Стойбище галдит не переставая. Визжит малышня, блеют овцы, ржут кони, вопят охотники, вернувшись с добычей. Женщины хозяйничают шумно, с перебранками. Вечерами вождь сидит со стариками: не то советуются, не то просто разговоры разговаривают. Кузнец допоздна правит ножи и кривые сабли. Трутся около воинов неугомонные мальчишки.

Едут по другому берегу дозорные. Они в своем праве, однако открыто следить за друзьями – оскорбление из тех, какие не прощаются. Они просто едут мимо.

– Минек, а кочевье надолго здесь? – Принц Валерий и сам прекрасно знает все тонкости кочевания: сколько Вагрик рассказывал о степной жизни! Но парню из столицы вроде как неоткуда это знать. И Лека задает вопросы.

– Навряд ли. К полной луне, верно, дальше двинутся. – Минек отвечает степенно, взвешивая слова. – Сушь идет, понял?

– Сухоярка высохнет вся?

– Ручеек останется. Самое опасное время.

– Ордынцы приходят только в сушь?

– Только. Но лучше ты забудь об этом. Ждать их надо всегда, так-то, малый.

– Почему тогда нас только двое?

– Дозор против орды всяко не выстоит. Уж лучше заставе двоих потерять, чем десяток.

– Так значит, мы просто «неизбежные потери»?

– Выручат, – усмехается возмущению новобранца Минек. – Ордынцы сразу не прикончат.

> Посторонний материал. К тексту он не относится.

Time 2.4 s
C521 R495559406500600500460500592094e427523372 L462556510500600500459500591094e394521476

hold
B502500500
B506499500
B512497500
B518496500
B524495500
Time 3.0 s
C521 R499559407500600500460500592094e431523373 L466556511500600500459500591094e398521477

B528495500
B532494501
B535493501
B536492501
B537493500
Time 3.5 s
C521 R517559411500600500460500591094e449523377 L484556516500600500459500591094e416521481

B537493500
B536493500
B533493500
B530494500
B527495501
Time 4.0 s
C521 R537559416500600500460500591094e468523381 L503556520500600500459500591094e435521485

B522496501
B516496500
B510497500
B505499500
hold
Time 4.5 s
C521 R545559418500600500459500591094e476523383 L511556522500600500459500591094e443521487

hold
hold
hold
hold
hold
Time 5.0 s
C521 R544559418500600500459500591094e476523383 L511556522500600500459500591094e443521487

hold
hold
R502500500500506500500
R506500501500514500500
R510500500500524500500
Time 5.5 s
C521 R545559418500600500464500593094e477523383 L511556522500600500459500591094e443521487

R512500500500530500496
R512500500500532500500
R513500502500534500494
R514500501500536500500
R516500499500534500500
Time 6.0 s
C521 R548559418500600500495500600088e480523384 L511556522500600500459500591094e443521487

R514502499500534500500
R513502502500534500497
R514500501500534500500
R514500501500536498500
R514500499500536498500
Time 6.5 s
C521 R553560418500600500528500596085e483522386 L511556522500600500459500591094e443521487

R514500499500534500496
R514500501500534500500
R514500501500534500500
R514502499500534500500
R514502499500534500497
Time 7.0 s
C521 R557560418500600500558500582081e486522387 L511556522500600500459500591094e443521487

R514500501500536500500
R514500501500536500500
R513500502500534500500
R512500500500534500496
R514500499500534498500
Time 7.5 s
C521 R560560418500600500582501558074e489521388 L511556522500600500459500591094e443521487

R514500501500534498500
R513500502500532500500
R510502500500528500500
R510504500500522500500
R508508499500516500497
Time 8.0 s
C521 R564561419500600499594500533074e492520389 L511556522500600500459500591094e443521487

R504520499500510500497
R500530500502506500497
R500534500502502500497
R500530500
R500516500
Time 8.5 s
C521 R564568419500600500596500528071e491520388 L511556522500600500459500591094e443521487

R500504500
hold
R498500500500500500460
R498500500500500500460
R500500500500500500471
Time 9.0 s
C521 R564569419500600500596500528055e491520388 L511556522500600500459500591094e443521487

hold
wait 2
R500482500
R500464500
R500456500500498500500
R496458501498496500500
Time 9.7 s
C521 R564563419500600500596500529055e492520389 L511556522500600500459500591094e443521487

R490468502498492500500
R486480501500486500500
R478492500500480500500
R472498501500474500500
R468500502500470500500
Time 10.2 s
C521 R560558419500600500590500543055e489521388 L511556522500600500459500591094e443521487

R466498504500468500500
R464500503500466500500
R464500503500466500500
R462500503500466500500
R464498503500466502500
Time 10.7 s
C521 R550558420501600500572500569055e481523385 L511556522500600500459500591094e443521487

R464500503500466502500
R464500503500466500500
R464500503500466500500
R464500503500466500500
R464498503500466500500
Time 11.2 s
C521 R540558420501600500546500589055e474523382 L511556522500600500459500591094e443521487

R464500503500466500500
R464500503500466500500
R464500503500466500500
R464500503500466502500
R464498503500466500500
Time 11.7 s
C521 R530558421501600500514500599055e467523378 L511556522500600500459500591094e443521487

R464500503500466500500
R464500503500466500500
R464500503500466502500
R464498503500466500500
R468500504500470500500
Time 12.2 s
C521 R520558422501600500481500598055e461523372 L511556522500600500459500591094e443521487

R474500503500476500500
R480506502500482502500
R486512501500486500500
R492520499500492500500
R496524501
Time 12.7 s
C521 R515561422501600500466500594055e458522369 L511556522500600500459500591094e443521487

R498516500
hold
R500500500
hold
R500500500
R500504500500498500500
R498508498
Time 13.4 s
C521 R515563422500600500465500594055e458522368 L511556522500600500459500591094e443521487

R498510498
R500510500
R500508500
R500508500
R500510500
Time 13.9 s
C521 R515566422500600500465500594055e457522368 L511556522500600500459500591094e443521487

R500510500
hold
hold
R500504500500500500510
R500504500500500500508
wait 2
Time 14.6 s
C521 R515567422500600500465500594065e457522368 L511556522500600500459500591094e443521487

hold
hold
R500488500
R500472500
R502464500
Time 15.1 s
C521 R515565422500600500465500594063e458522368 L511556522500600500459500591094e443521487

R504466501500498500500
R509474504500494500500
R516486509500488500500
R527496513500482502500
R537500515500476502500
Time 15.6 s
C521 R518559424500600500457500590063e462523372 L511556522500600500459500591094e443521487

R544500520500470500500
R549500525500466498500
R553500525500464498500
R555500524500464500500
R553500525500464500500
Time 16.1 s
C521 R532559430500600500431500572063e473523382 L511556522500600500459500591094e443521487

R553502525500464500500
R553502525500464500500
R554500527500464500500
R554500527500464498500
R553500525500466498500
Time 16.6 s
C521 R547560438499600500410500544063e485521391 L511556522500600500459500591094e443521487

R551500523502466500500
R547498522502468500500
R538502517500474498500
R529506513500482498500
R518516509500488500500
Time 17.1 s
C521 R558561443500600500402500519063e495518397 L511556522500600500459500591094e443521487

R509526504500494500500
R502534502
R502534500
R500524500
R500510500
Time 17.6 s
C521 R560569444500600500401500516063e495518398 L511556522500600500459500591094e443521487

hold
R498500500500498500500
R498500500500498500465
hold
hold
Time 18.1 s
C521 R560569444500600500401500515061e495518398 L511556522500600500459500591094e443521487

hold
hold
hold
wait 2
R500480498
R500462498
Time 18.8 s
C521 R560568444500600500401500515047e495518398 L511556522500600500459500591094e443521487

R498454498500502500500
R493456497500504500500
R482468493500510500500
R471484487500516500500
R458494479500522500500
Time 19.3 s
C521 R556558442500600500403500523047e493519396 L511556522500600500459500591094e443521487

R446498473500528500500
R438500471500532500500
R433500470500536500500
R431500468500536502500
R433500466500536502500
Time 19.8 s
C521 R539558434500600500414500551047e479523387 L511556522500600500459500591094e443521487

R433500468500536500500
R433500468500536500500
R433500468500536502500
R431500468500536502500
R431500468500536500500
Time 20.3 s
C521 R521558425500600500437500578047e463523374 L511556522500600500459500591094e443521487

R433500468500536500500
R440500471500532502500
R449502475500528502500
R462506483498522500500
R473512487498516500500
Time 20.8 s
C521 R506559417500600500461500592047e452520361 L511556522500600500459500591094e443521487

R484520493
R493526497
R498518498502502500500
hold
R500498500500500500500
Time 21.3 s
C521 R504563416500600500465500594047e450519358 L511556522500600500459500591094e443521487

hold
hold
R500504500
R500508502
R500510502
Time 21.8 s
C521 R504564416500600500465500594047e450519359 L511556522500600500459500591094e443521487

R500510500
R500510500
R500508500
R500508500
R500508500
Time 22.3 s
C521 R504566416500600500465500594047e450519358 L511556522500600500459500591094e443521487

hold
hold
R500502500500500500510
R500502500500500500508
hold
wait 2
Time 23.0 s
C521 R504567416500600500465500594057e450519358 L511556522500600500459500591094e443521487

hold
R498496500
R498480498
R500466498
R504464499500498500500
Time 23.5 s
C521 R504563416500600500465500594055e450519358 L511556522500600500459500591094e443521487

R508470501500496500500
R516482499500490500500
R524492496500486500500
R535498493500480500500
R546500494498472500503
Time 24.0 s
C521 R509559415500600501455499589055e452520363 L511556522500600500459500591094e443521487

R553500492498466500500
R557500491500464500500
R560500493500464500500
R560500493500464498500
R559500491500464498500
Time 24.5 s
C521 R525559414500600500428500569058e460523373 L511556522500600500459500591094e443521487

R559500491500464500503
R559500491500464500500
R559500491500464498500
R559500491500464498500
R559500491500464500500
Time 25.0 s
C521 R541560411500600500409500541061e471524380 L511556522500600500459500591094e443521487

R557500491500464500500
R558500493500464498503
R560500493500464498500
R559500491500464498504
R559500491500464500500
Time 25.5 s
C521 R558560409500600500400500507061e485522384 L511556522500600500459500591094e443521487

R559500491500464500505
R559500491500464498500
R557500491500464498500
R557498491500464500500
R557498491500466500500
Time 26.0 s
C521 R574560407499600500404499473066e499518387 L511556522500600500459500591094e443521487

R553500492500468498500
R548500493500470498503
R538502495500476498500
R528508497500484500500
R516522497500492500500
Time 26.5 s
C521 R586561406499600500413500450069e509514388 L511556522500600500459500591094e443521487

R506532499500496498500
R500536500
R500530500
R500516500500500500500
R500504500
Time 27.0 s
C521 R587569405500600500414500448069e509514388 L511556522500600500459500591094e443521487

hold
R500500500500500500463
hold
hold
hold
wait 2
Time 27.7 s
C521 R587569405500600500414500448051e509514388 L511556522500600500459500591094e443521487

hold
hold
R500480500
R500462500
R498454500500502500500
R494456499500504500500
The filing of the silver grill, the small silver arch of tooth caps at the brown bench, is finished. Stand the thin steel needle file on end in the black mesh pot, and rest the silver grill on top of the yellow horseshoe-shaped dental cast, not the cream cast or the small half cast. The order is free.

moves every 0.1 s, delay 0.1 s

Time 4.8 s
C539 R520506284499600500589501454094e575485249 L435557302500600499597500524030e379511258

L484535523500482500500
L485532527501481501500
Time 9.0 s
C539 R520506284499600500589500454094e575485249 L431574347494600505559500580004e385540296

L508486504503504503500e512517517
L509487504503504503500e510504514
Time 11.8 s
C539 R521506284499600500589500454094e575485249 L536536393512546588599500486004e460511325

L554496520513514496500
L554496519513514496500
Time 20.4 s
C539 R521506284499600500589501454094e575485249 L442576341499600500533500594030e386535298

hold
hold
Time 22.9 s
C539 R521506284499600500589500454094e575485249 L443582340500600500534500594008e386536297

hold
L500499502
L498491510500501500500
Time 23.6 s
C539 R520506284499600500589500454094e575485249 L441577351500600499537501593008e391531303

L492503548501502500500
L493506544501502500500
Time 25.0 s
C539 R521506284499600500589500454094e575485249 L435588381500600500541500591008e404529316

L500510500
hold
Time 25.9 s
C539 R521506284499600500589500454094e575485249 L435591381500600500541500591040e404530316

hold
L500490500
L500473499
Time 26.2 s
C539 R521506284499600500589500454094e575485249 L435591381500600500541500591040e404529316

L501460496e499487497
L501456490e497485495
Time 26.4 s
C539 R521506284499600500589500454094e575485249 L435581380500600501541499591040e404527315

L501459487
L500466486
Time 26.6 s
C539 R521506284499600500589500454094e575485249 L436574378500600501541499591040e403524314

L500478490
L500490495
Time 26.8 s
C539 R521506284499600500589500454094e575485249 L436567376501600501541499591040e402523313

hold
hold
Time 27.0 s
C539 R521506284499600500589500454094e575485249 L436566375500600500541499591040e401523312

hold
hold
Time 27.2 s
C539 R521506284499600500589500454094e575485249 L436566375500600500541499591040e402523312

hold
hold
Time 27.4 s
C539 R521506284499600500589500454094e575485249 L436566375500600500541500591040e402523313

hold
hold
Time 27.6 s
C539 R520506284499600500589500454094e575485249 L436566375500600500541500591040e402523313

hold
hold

– Я слышал, – Лека знобко передергивает плечами. Да, он прекрасно знает, как убивают в Степи, Вагрик рассказывал и об этом. – Не знаю, стоит ли мир с халифатом таких соседей.

– А уж это, малый, не нашего ума дело. Мы – застава.

– Застава, – повторяет Лека. – Как сигнальный пост…

Сигнальный пост, задача которого – не остановить врага, а отправить своим весть. И, может быть, ненадолго задержать нападающих. Ровно настолько, чтобы успел подняться по тревоге ближний гарнизон.

– Дрейфишь, малый?

– Не без того, – честно отвечает Лека.

– Ну, эт ничего. Которые орут, что не боятся, те-то и ломаются. – Ветеран замолкает, слушает гвалт кочевья. Лека досадливо морщится: что интересного услышишь с другого берега! Минек, видно, на интересное и не рассчитывает: через пару минут он возвращается к разговору. – Иль тебе, как благородному, просто врать зазорно?

– Слушай, Минек, что вы все на мое благородство удивляетесь? Или для вас новость, что даже княжеский сын должен отслужить свое новобранцем?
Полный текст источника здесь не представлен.